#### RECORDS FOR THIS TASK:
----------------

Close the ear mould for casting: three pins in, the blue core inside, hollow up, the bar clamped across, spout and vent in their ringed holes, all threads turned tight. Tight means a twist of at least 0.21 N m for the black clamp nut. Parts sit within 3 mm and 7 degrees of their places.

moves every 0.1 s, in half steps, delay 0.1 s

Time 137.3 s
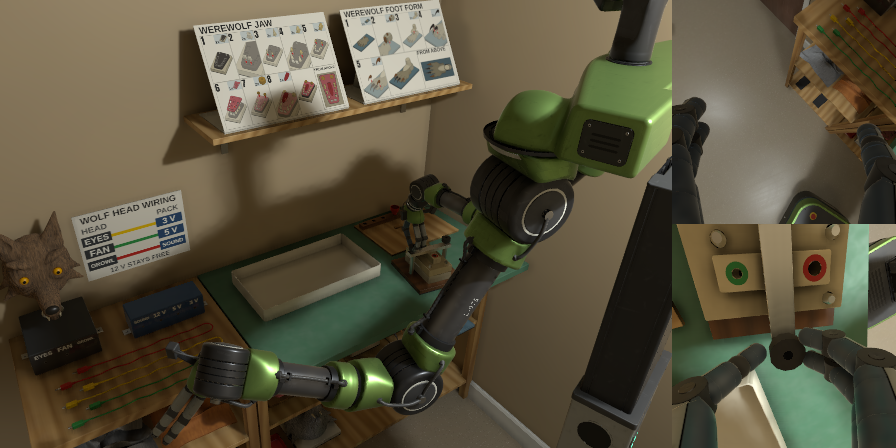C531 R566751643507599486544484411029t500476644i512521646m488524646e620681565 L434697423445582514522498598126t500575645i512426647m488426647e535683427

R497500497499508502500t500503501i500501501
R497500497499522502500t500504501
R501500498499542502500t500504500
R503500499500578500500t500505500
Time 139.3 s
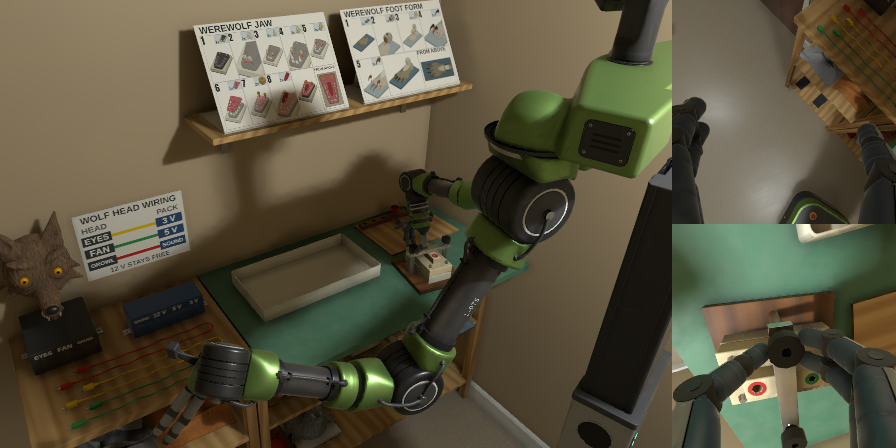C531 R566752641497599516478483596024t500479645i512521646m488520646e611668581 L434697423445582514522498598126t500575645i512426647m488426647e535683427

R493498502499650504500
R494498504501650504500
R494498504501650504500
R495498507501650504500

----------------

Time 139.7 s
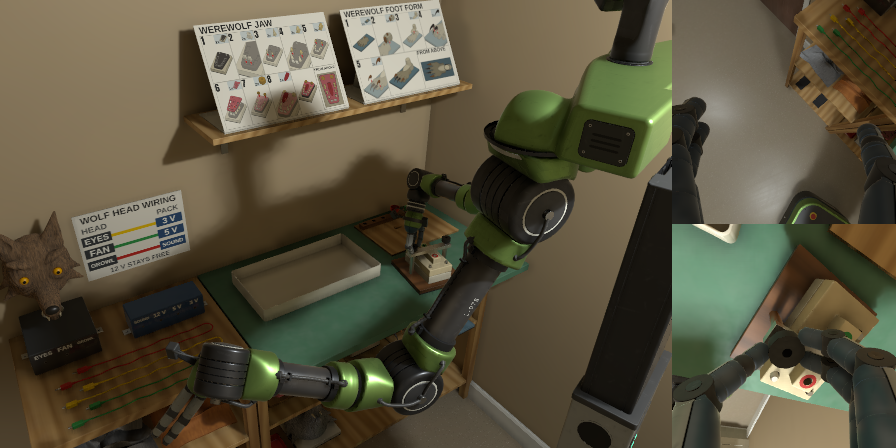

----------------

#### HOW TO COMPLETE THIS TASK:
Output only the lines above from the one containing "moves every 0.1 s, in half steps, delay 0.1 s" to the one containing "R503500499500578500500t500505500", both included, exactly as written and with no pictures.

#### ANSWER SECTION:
moves every 0.1 s, in half steps, delay 0.1 s

Time 137.3 s
C531 R566751643507599486544484411029t500476644i512521646m488524646e620681565 L434697423445582514522498598126t500575645i512426647m488426647e535683427

R497500497499508502500t500503501i500501501
R497500497499522502500t500504501
R501500498499542502500t500504500
R503500499500578500500t500505500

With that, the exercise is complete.